Сообщаю: “Видела вас в Доме кино. Вид мне ваш очень не понравился — что за мешки под глазами? Бросьте вы это безобразие — лечите всех, со всеми по врачам таскаетесь, на операции укладываете, а сами к доктору сходить не можете. Тоже мне, закройщик без порток!..”

— Алло, перехожу на телефон, — говорю я. — Я тут в компьютере прочла кое-что из вашей новой книжки. Кстати, какой по счету?

— Кажется, девятой.

— Вы действительно так серьезно верите в реинкарнацию? Вообще-то вы удачный образ нашли — Горин в прошлой жизни был пчелой. Похоже, во-первых, потому что трудоголик, а во-вторых, дикция та же — что-то среднее между “ж” и “ф”. Но вот в то, что в прошлой жизни вы были дворняжкой, — позвольте не поверить. Все-таки вид у вас приличный и порода чувствуется.

— Дворняжкой. Дворняжкой я был. Отсюда и неприхотливость: куда положат — там и хорошо.

— Нельзя путать неприхотливость неизбалованного интеллигента с неразборчивостью плебея: где выпил, там и прилег. Вы не правы. Вот лично вы у меня ассоциируетесь со стихией, Григорий Израилевич. Может быть, даже с цунами.

— Это ты загнула. Ладно, привет. Мне надо в Дом актера с Маргаритой встретиться по одному делу.
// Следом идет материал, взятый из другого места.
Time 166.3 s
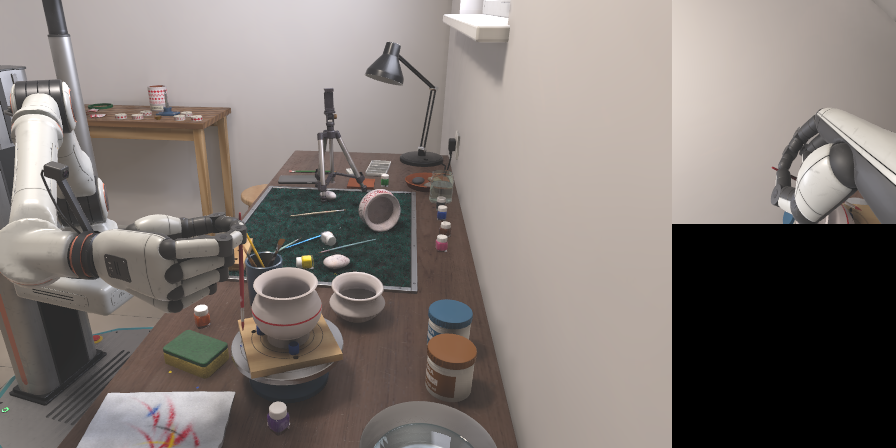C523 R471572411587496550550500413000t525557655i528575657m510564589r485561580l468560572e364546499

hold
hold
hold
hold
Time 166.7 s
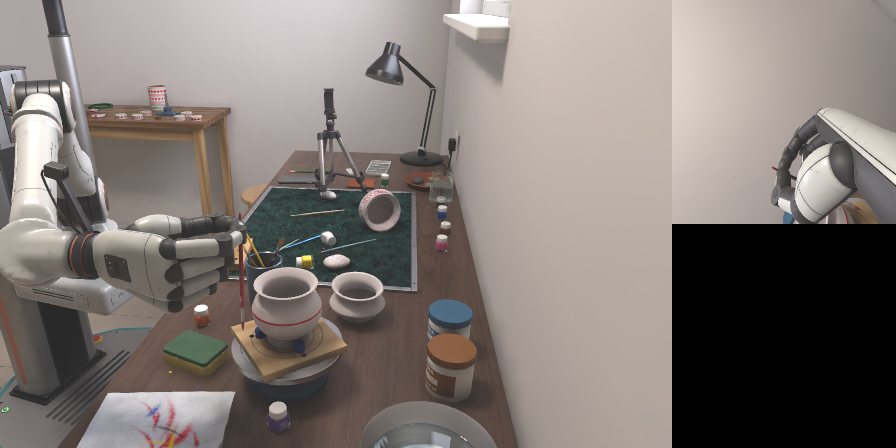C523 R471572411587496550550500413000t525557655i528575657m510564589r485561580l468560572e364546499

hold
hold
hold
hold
Передай Паше Гусеву, что на следующей неделе заеду и обязательно отыграюсь в бильярд.

Если бы я знала, как с образом стихии попаду в “десятку”. Он напомнит о себе именно стихией, но до этого, в день похорон, я убедилась в том, что мои самые первые впечатления, когда он пообещал, что из интервью ничего не получится, оказались самыми точными. Он был невероятно скромным, как-то застенчиво лежал на самой глубине гроба, как будто стесняясь случившегося по его же вине.
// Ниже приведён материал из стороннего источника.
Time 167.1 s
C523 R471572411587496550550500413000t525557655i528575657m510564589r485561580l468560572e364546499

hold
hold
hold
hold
А на сороковины, как сейчас помню, выдался яркий солнечный день. Синее небо. Безветренно. И вдруг с высоты двадцатиэтажного дома на Тишинке я увидела, как со стороны Краснопресненской набережной в сторону Садового кольца и дальше через Тверскую с бешеной скоростью надвигается стена косого дождя. Траектория этого дождевого пролета была ослепительно-мгновенна и неповторима. “Может быть, это Григорий Израилевич пролетел? — подумала я. — На него это так похоже — большой, яркий и стремительный...”

P.S. Удивительная вещь — когда вышло продолжение моей книги, “Москва закулисная — 2”, мне и в голову не пришло его фамилию на титульном листе взять в траурную рамку. Глаголы в прошедшем времени ему совсем не подходят.